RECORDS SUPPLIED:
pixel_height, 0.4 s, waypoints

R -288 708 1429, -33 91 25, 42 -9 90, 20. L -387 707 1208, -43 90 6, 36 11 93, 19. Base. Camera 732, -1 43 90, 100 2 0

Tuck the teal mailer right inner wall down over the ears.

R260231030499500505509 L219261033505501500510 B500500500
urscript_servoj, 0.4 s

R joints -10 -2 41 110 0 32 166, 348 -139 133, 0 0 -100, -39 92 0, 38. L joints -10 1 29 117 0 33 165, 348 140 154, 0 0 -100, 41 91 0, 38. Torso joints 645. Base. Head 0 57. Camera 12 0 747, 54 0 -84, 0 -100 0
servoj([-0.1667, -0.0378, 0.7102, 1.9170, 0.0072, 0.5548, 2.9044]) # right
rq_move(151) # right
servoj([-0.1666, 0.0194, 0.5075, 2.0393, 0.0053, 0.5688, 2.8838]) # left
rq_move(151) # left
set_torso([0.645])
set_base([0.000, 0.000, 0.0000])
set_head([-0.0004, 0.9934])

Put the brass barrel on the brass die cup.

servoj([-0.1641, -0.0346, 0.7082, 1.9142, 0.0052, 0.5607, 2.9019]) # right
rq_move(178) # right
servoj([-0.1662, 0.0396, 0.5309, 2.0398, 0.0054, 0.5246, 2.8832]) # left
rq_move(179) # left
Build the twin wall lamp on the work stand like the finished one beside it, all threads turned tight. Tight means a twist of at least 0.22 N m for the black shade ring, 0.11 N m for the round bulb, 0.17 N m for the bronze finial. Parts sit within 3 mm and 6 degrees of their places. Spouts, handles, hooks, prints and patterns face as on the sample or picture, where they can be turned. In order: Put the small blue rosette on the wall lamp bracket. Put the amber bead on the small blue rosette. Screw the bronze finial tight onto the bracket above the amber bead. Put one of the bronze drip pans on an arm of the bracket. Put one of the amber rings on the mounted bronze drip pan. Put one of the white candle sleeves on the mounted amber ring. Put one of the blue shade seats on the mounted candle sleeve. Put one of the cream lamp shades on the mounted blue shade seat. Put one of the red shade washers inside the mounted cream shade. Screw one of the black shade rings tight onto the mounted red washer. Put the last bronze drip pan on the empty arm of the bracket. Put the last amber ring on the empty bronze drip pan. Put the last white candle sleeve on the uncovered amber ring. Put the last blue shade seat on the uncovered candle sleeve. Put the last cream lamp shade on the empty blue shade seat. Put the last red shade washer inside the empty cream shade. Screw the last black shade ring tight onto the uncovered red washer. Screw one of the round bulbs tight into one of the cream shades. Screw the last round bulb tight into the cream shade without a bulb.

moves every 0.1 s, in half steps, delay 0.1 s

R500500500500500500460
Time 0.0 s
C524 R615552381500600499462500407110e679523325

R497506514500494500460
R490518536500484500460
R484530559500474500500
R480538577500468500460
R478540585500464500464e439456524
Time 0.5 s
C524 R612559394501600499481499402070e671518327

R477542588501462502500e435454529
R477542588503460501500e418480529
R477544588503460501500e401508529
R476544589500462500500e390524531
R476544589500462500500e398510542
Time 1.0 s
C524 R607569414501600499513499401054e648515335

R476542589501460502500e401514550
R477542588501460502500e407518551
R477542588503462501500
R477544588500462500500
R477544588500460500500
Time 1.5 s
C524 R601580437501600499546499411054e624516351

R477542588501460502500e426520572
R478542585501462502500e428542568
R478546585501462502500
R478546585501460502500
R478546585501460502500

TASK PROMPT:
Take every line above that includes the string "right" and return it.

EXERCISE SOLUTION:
Tuck the teal mailer right inner wall down over the ears.
servoj([-0.1667, -0.0378, 0.7102, 1.9170, 0.0072, 0.5548, 2.9044]) # right
rq_move(151) # right
servoj([-0.1641, -0.0346, 0.7082, 1.9142, 0.0052, 0.5607, 2.9019]) # right
rq_move(178) # right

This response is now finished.